Election stuff

On a more serious note, there's been a lot of excitement about the Democrats taking back Congress after some 12-odd years. I think it's great that they won, but I think their victory is causing a bit of oversight on a critical issue that has totally vanished since election day, i.e. the significant issues that were cropping up with electronic voting platforms.

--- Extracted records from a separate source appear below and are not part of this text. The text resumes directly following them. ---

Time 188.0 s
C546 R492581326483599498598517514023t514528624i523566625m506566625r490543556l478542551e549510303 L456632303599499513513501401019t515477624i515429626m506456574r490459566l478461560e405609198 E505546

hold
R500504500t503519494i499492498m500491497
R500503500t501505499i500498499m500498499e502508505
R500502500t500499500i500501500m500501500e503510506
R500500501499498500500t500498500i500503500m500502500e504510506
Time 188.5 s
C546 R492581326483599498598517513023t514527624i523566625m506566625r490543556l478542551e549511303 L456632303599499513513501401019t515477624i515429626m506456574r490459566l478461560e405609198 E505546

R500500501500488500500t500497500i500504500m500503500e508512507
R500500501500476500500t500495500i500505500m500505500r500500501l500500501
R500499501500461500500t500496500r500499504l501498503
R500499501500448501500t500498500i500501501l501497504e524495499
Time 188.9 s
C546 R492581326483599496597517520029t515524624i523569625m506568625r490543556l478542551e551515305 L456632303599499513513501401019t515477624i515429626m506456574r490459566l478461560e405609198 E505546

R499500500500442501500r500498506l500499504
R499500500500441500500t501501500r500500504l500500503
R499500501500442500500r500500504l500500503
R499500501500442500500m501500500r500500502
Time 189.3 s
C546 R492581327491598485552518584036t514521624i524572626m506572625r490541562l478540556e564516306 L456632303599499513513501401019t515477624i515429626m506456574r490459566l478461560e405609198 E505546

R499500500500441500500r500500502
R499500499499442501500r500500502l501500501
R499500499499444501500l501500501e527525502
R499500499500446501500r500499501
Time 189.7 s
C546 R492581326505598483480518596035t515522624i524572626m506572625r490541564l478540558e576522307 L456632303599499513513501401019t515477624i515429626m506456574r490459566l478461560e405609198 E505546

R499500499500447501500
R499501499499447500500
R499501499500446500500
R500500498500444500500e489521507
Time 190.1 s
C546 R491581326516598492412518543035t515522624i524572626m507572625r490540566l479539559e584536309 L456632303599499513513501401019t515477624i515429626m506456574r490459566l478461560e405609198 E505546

Given the slim margins and the intense polarization of recent elections, you would think that any hint of a miscount would be blasted out to the public. Maybe it has, and I just haven't noticed it because I've been working until midnight for the past two weeks. But my sense is that the discussion has been more about the Dems coming to power, Rumsfeld resigning, and Pelosi becoming the first female speaker of the house. Given the overwhelming feeling that this election went the right way, it seems a little bit inappropriate to talk about how things in the election went wrong.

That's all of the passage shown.